Bounds on curved domain walls in 5d gravity

TL;DR

This paper investigates the possibility of curved domain wall solutions in five-dimensional dilaton gravity, establishing constraints and bounds on curvature based on dilaton coupling and boundary conditions, with implications for the cosmological constant problem.

Contribution

It provides new bounds on curved domain walls in 5d gravity, extending previous results by analyzing general dilaton-dependent brane tensions and their curvature limits.

Findings

No curved deformations for special dilaton coupling.

Curvature bounded by the Kaluza-Klein scale for general dilaton-dependent tension.

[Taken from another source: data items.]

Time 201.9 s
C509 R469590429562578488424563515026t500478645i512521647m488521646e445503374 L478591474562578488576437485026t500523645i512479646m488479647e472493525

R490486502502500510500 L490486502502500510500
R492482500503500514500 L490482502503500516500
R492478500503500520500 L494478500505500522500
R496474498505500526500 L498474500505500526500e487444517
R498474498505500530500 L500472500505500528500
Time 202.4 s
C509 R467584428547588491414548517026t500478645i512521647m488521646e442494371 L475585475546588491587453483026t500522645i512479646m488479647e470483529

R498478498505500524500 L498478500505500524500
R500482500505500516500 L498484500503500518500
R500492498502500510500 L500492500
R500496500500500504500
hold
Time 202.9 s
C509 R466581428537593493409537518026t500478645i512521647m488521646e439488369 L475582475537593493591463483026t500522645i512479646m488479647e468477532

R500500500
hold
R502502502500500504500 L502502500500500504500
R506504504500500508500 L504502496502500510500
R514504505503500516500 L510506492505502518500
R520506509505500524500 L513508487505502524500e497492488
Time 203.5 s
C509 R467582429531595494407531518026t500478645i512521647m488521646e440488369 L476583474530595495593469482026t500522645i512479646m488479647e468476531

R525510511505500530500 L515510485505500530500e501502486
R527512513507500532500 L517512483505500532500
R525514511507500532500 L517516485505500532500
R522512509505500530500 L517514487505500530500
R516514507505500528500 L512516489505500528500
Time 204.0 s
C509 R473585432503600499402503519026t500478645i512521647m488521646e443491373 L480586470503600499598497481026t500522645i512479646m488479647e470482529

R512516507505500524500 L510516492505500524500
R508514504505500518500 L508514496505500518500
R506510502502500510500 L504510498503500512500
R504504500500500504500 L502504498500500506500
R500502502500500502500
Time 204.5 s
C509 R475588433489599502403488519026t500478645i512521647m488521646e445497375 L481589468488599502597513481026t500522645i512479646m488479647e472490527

Confirmed previous results using symmetry arguments.

Abstract

We discuss maximally symmetric curved deformations of the flat domain wall solutions of five-dimensional dilaton gravity that appeared in a recent approach to the cosmological constant problem. By analyzing the bulk field configurations and the boundary conditions at a four-dimensional maximally symmetric curved domain wall, we obtain constraints on such solutions. For a special dilaton coupling to the brane tension that appeared in recent works, we find no curved deformations, confirming and extending slightly a result of Arkani-Hamed et al which was argued using a $Z_2$-symmetry of the solution. For more general dilaton-dependent brane tension, we find that the curvature is bounded by the Kaluza-Klein scale in the fifth dimension.